= Syndicate of Seven =

Original members of the Broken Hill Mining Company (1883)

The Syndicate of Seven is the name given to the original members of the Broken Hill Mining Company formed in 1883, who lodged applications for mining leases along the Line of Lode at Broken Hill in New South Wales, Australia.

==History==
The members, who all worked at Mount Gipps sheep station, which encompassed the Broken Hill, were:-

1. Charles Rasp (1846–1907) – a boundary rider, who was interested in prospecting, recognised that the site was highly mineralized (though suspecting black tin oxide — perhaps cassiterite) and on 5 September 1883 persuaded David James and his offsider James Poole to help him peg out 40 acres and registered their claim with mining warden Richard O'Connell.
2. David James (1854–1926) – a contractor employed to sink dams and mend fences.
3. James Poole (1848–1924) – worked with David James
4. George McCulloch (1848–1907) – manager of Mount Gipps station, recommended widening the syndicate in order to control the greater part of the hill, proposed seven shares at £70 (several thousand dollars in today's money) each.
5. Philip Charley (1863–1937) – a young man learning to be a sheep farmer, employed as a boundary rider.
6. George Urquhart (1845–1915) – a bookkeeper and overseer
7. George A. M. Lind (1861–1941) – a storekeeper.

Philip Charley in 1887

In September 1883 they pegged seven 40 acre blocks (blocks No 10–16) along the exposed lode at Broken Hill, thus securing almost the whole of the easily worked ore (Curtis, 1908).

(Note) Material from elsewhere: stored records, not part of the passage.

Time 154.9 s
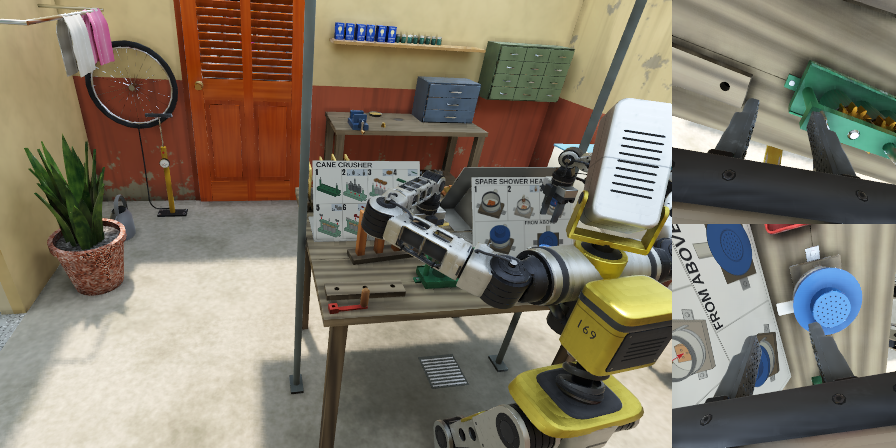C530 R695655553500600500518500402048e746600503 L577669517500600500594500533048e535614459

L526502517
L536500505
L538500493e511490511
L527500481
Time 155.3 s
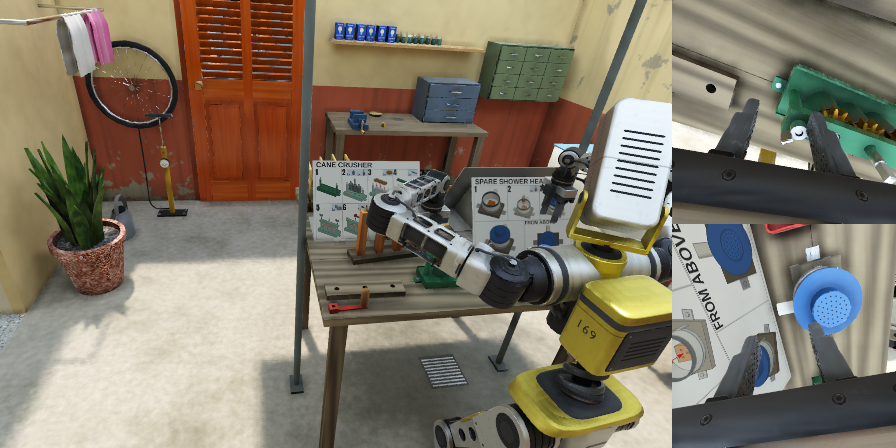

The initial assay results were not encouraging and Lind sold his share to Rasp and McCulloch, probably intimidated by the prospect of calls to finance further drilling. Poole and Urquhart sold their shares a year later, before the boom days and flotation of Broken Hill Proprietary in 1885 (Curtis, 1908 and Camilleri, 2006). James sold half his share to Sidney Kidman (Note: Kidman recounted exchanging six cattle for half of his share (and shortly selling it at a small profit) but no mention of D. James's half share) who went on to become a wealthy cattle baron and landowner.

== Later ==
The seven shares were parlayed into fourteen.
William Jamieson purchased three of these shares for £320, and on 25 April 1885 was offered management of the mine at a salary of £500 per annum. He shortly divested himself of two, one of which was purchased by W. R. Wilson; George Doolette also purchased one of the 14 shares. Other important early investors were Harvey Patterson, Duncan McBryde and Bowes Kelly.